I have set up a firewall rule to allow communication from a host on my network to communicate out on UDP ports 16800:16820. I do not have any other rule blocking that port. Though the firewall is still dropping those packets. Any ideas on what I am doing wrong and how to correct?
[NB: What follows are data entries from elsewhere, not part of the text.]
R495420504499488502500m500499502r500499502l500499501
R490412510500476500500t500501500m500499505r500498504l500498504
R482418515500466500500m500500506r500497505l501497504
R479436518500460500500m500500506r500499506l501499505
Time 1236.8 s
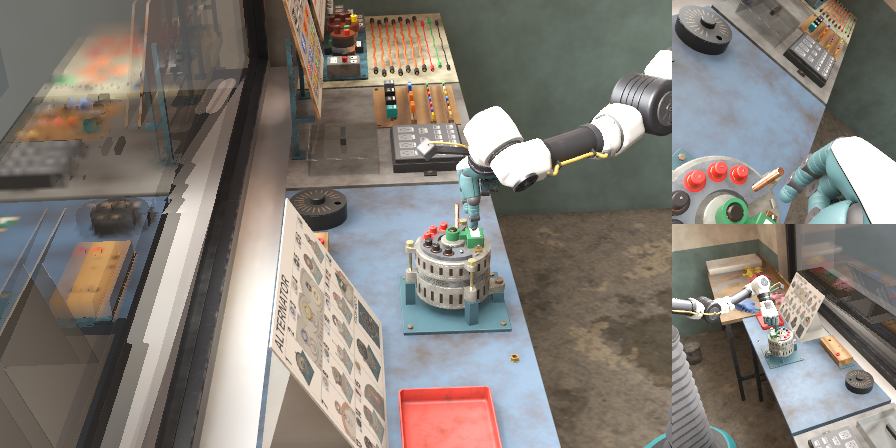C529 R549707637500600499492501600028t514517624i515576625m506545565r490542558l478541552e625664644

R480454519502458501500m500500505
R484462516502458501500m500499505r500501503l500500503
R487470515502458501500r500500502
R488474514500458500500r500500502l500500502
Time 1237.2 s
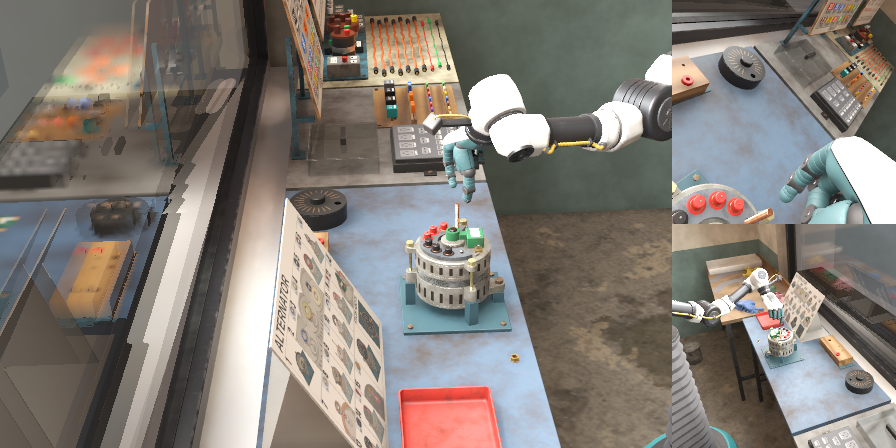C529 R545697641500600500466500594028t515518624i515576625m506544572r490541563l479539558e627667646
Please see firewall log example below:
2022:09:21-11:59:46 osysb01 ulogd[9951]: id="2001" severity="info" sys="SecureNet" sub="packetfilter" name="Packet dropped" action="drop" fwrule="60002" initf="eth0" outitf="eth1" srcmac="xx:xx:xx:xx:xx:xx" dstmac="00:01:2e:65:33:33" srcip="192.168.1.70" dstip="34.199.17.123" proto="17" length="200" tos="0x18" prec="0xa0" ttl="63" srcport="16820" dstport="21940" 2022:09:21-11:59:46 osysb01 ulogd[9951]: id="2001" severity="info" sys="SecureNet" sub="packetfilter" name="Packet dropped" action="drop" fwrule="60001" initf="eth1" mark="0x11a7" app="423" srcmac="xx:xx:xx:xx:xx:xx" dstmac="d0:37:45:4a:d2:6b" srcip="34.199.17.123" dstip="12.34.56.789" proto="17" length="200" tos="0x00" prec="0x00" ttl="50" srcport="21940" dstport="16820" 2022:09:21-11:59:46 osysb01 ulogd[9951]: id="2001" severity="info" sys="SecureNet" sub="packetfilter" name="Packet dropped" action="drop" fwrule="60002" initf="eth0" outitf="eth1" srcmac="xx:xx:xx:xx:xx:xx" dstmac="00:01:2e:65:33:33" srcip="192.168.1.70" dstip="34.199.17.123" proto="17" length="200" tos="0x18" prec="0xa0" ttl="63" srcport="16820" dstport="21940" 2022:09:21-11:59:46 osysb01 ulogd[9951]: id="2001" severity="info" sys="SecureNet" sub="packetfilter" name="Packet dropped" action="drop" fwrule="60001" initf="eth1" mark="0x11a7" app="423" srcmac="xx:xx:xx:xx:xx:xx" dstmac="d0:37:45:4a:d2:6b" srcip="34.199.17.123" dstip="12.34.56.789" proto="17" length="200" tos="0x00" prec="0x00" ttl="50" srcport="21940" dstport="16820" 2022:09:21-11:59:46 osysb01 ulogd[9951]: id="2001" severity="info" sys="SecureNet" sub="packetfilter" name="Packet dropped" action="drop" fwrule="60002" initf="eth0" outitf="eth1" srcmac="xx:xx:xx:xx:xx:xx" dstmac="00:01:2e:65:33:33" srcip="192.168.1.70" dstip="34.199.17.123" proto="17" length="200" tos="0x18" prec="0xa0" ttl="63" srcport="16820" dstport="21940"
Thanks!
Can you screenshot/snip tool your Firewall rule and post it here? Obfuscate anything important, but I'd like to see how your rule is set up in the GUI.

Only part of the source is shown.